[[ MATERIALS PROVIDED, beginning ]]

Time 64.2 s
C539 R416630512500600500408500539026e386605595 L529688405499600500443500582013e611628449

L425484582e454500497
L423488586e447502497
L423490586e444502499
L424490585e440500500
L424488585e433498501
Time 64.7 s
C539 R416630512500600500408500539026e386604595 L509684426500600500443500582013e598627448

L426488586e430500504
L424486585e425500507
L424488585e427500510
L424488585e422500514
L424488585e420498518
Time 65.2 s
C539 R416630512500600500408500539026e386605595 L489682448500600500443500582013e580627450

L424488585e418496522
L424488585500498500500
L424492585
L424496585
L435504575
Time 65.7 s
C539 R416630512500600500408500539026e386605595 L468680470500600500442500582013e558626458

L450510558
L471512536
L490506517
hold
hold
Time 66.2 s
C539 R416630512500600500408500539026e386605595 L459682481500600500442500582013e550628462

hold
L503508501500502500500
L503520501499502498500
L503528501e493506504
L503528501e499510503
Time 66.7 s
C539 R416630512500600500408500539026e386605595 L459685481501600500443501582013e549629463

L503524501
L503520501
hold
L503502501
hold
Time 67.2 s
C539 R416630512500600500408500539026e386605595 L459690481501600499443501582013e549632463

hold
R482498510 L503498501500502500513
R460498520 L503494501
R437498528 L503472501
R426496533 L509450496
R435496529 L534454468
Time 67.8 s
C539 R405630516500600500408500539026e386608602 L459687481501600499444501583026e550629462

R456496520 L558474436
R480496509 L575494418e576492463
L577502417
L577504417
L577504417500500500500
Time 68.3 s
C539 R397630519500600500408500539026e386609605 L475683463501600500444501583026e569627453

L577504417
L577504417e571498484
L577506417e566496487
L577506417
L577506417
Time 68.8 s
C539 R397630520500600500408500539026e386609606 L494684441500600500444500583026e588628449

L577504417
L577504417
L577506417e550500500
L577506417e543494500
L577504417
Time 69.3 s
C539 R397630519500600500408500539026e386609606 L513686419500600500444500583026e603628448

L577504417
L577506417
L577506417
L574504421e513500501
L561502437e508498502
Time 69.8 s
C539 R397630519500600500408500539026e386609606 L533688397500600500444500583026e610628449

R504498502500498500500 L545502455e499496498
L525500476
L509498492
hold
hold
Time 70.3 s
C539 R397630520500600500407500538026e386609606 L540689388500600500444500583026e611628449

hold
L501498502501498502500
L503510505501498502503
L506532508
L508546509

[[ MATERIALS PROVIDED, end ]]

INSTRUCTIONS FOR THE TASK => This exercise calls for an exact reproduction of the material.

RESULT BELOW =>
Time 64.2 s
C539 R416630512500600500408500539026e386605595 L529688405499600500443500582013e611628449

L425484582e454500497
L423488586e447502497
L423490586e444502499
L424490585e440500500
L424488585e433498501
Time 64.7 s
C539 R416630512500600500408500539026e386604595 L509684426500600500443500582013e598627448

L426488586e430500504
L424486585e425500507
L424488585e427500510
L424488585e422500514
L424488585e420498518
Time 65.2 s
C539 R416630512500600500408500539026e386605595 L489682448500600500443500582013e580627450

L424488585e418496522
L424488585500498500500
L424492585
L424496585
L435504575
Time 65.7 s
C539 R416630512500600500408500539026e386605595 L468680470500600500442500582013e558626458

L450510558
L471512536
L490506517
hold
hold
Time 66.2 s
C539 R416630512500600500408500539026e386605595 L459682481500600500442500582013e550628462

hold
L503508501500502500500
L503520501499502498500
L503528501e493506504
L503528501e499510503
Time 66.7 s
C539 R416630512500600500408500539026e386605595 L459685481501600500443501582013e549629463

L503524501
L503520501
hold
L503502501
hold
Time 67.2 s
C539 R416630512500600500408500539026e386605595 L459690481501600499443501582013e549632463

hold
R482498510 L503498501500502500513
R460498520 L503494501
R437498528 L503472501
R426496533 L509450496
R435496529 L534454468
Time 67.8 s
C539 R405630516500600500408500539026e386608602 L459687481501600499444501583026e550629462

R456496520 L558474436
R480496509 L575494418e576492463
L577502417
L577504417
L577504417500500500500
Time 68.3 s
C539 R397630519500600500408500539026e386609605 L475683463501600500444501583026e569627453

L577504417
L577504417e571498484
L577506417e566496487
L577506417
L577506417
Time 68.8 s
C539 R397630520500600500408500539026e386609606 L494684441500600500444500583026e588628449

L577504417
L577504417
L577506417e550500500
L577506417e543494500
L577504417
Time 69.3 s
C539 R397630519500600500408500539026e386609606 L513686419500600500444500583026e603628448

L577504417
L577506417
L577506417
L574504421e513500501
L561502437e508498502
Time 69.8 s
C539 R397630519500600500408500539026e386609606 L533688397500600500444500583026e610628449

R504498502500498500500 L545502455e499496498
L525500476
L509498492
hold
hold
Time 70.3 s
C539 R397630520500600500407500538026e386609606 L540689388500600500444500583026e611628449

hold
L501498502501498502500
L503510505501498502503
L506532508
L508546509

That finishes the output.